I don’t understand why researchers are still using other definitions. There is already a severe lack of funding for research into ME/CFS…why waste those precious dollars on studying a group of patients who may not have the actual disease being studied. This is so obvious that I can’t understand why any researcher would do that.
One of the ME/CFS organisations should contact the researchers in the field and advocate for the use of a strict definition that increases the likelihood that the subjects in the study group actually have ME/CFS!!!
I’d be interested to hear what results they found for their neuroinflammation autism study, i recently heard of (new) research finding roughly 80% of ME patients to be autistic (something I found out about myself just over a year ago – after 18 years of ME – I’m autistic, with ADHD and PDA additionally. My assessor told me that in the majority of the late stage assessments for autism she did, most of them have ME, so I think there is truth in this. Will be interested to see more research on both these topics.
Talulah, I am very curious about this. Can you provide some links to this research? Thank you!

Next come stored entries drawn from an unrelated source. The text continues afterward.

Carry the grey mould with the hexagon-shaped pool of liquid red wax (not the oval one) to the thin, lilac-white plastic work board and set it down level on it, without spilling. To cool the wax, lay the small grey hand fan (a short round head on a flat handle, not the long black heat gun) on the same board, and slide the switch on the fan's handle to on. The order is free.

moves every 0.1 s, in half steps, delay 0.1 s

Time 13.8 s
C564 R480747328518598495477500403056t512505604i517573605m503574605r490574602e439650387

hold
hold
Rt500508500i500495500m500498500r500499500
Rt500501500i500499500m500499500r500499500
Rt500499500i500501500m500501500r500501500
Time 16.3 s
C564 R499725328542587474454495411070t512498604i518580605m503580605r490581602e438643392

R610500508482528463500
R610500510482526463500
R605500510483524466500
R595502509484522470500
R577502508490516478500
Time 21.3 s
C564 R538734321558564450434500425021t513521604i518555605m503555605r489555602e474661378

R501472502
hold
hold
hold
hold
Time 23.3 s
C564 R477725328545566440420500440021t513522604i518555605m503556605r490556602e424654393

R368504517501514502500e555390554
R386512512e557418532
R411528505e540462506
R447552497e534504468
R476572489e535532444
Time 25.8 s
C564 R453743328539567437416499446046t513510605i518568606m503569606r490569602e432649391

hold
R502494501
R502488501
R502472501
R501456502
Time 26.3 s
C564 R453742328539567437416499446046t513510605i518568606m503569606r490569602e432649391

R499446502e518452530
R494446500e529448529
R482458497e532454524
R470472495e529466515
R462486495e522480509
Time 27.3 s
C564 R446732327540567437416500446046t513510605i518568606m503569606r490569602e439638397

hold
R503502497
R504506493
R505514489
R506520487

I started ME/CFS at 24, diagnosed ASD at 68. Would be very interested in this idea.
I offered myself to participate in this dutch research. I explained my symptoms. I definitely fit in the ICC ME category, looking back that is. But the researcher could not include me because I did not fit the criteria. I said to have extreme fatigue with decline in bloodflow to brain when standing. Because of later I was not included in research. I think they only selected pure on Fatigue. They do not have a clue on what me/cfs is about.
The Dutch study uses a old method on a very small number of patients without taking into account the severity and stage of their disease. Therefore I think nothing can be concluded from it. Too bad for the energy and money lost and also for us…
I started ME/CFS at 24, diagnosed ASD at 68. Would be very interested in this idea.